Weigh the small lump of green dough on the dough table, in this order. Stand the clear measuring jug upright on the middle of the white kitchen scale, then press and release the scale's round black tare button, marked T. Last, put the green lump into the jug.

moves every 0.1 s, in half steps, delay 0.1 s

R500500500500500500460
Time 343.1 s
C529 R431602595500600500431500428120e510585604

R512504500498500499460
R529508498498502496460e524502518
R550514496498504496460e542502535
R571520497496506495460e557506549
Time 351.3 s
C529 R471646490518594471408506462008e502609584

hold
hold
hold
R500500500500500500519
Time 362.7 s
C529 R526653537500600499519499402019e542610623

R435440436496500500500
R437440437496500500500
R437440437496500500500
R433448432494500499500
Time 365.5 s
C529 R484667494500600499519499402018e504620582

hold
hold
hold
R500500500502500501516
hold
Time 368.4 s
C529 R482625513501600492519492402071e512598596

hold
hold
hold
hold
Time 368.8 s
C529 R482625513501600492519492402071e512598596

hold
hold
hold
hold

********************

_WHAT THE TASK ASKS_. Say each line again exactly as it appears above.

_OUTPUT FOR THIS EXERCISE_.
Weigh the small lump of green dough on the dough table, in this order. Stand the clear measuring jug upright on the middle of the white kitchen scale, then press and release the scale's round black tare button, marked T. Last, put the green lump into the jug.

moves every 0.1 s, in half steps, delay 0.1 s

R500500500500500500460
Time 343.1 s
C529 R431602595500600500431500428120e510585604

R512504500498500499460
R529508498498502496460e524502518
R550514496498504496460e542502535
R571520497496506495460e557506549
Time 351.3 s
C529 R471646490518594471408506462008e502609584

hold
hold
hold
R500500500500500500519
Time 362.7 s
C529 R526653537500600499519499402019e542610623

R435440436496500500500
R437440437496500500500
R437440437496500500500
R433448432494500499500
Time 365.5 s
C529 R484667494500600499519499402018e504620582

hold
hold
hold
R500500500502500501516
hold
Time 368.4 s
C529 R482625513501600492519492402071e512598596

hold
hold
hold
hold
Time 368.8 s
C529 R482625513501600492519492402071e512598596

hold
hold
hold
hold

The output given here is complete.